Golden Share of the Brazilian Federal Government
Section 9 – The Golden Share confers on the Brazilian Federal Government veto powers over the following matters:
- I. Change in the name of the Corporation or its purposes;
- II. Modification and/or use of the Corporation’s logo;
- III. Creation of and/or changes in military programs involving the Federative Republic of Brazil or otherwise;
- IV. Technological training of third parties in connection with military programs;
- V. Discontinuance of a supply of spare parts to service military aircraft;
- VI. Change in a controlling interest in the Corporation;
- VII. Any amendments to: (i) the provisions of this Section, Section 4, the leading paragraph of Section 10, Sections 11, 14 and 15, item III of Section 18, Paragraphs 1 and 2 of Section 27, item X of Section 33, item XII of Section 39 and Article VII; and (ii) the rights conferred by these By-Laws on the Golden Share.

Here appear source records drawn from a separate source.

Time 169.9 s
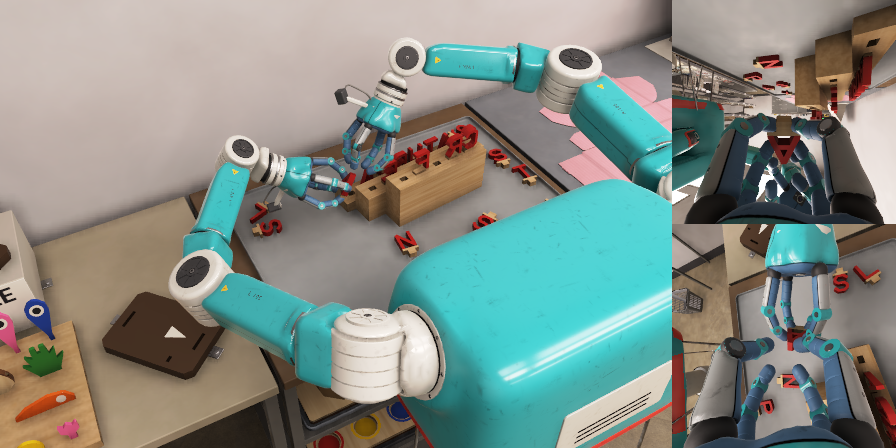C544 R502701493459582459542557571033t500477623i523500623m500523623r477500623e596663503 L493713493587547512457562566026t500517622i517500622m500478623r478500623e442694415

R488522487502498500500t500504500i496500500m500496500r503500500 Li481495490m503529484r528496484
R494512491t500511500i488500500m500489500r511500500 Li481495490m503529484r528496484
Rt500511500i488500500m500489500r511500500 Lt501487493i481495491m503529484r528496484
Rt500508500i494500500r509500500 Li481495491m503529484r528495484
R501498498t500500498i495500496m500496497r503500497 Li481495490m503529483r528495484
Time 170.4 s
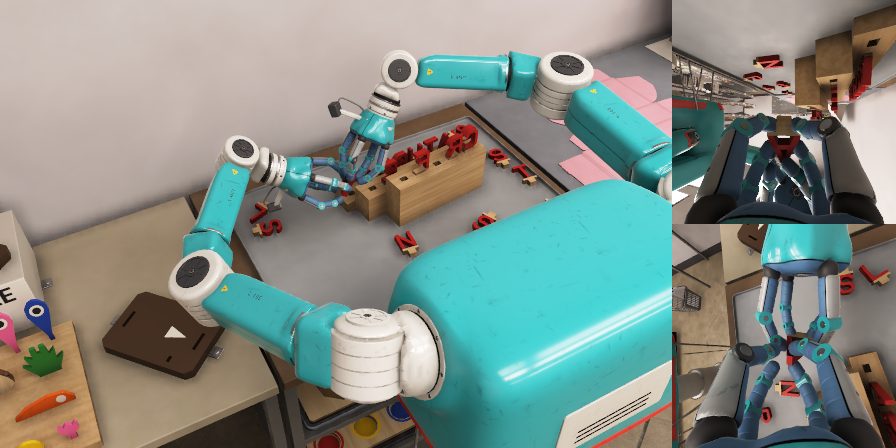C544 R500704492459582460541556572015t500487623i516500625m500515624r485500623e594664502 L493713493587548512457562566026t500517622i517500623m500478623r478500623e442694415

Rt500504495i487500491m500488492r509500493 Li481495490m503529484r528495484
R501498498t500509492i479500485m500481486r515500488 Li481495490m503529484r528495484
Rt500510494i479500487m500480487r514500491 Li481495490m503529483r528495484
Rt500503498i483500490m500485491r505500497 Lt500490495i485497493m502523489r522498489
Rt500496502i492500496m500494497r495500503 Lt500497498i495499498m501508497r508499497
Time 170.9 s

Paragraph 1 – The conduct of a public offering for the purchase of shares, as referred to in Section 54 hereof, will require the prior approval of the Brazilian Federal Government as the owner of the Golden Share.

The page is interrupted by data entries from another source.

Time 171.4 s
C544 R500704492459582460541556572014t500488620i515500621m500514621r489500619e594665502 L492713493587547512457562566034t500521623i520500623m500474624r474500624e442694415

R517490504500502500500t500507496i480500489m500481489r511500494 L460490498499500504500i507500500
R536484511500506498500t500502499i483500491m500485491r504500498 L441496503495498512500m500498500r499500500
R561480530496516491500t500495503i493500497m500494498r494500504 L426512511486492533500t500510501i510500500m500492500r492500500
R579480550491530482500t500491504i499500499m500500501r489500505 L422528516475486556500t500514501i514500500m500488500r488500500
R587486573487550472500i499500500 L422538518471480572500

Paragraph 2 – Subject to the provisions of Law No. 6,404/76 and Section 18, item III, of these By-Laws, the matters listed in this Section will fall within the decisionmaking authority of the Board of Directors of the Corporation and will be subject to the following procedures:
- I. The matter at hand will be the object of a resolution of the Board of Directors.

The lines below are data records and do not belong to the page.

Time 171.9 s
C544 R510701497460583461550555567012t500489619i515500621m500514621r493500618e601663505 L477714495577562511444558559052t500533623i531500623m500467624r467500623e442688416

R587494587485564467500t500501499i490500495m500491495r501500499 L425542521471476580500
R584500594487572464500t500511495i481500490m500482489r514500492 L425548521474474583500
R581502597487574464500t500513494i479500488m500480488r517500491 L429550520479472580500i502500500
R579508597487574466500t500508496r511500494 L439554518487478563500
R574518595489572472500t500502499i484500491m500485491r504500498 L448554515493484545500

- II. If the matter at hand is approved by the Board of Directors, the Chairman of the Board will notify the director elected by the Brazilian Federal Government to either exercise his veto right or express his approval, within a period of 30 days from receipt of such notice.
- III. After expiration of the period mentioned in item II above, a new meeting of the Board of Directors will be convened: (i) to reconsider the resolution, if the Brazilian Federal Government exercised its veto right; or (ii) to confirm the resolution, if the Brazilian Federal Government expressed its approval or failed to voice an opinion within the period referred to above.
- IV. If the resolution is confirmed by the Board of Directors, the matter at hand will be submitted to the Shareholders’ Meeting for approval, where so required by applicable legislation, at which time the Brazilian Federal Government may yet again exercise its veto power under this Section.
Paragraph 3 – Without prejudice to the procedure defined in Paragraph 2 above, all matters to be acted on by the Board of Directors that are subject to a veto by the Brazilian Federal Government must also be communicated in advance to the Ministry of Finance by notice given concurrently with the notice mentioned in item II above, the Ministry to pass on the matter within 30 days after receipt of the notice referred to in item II above.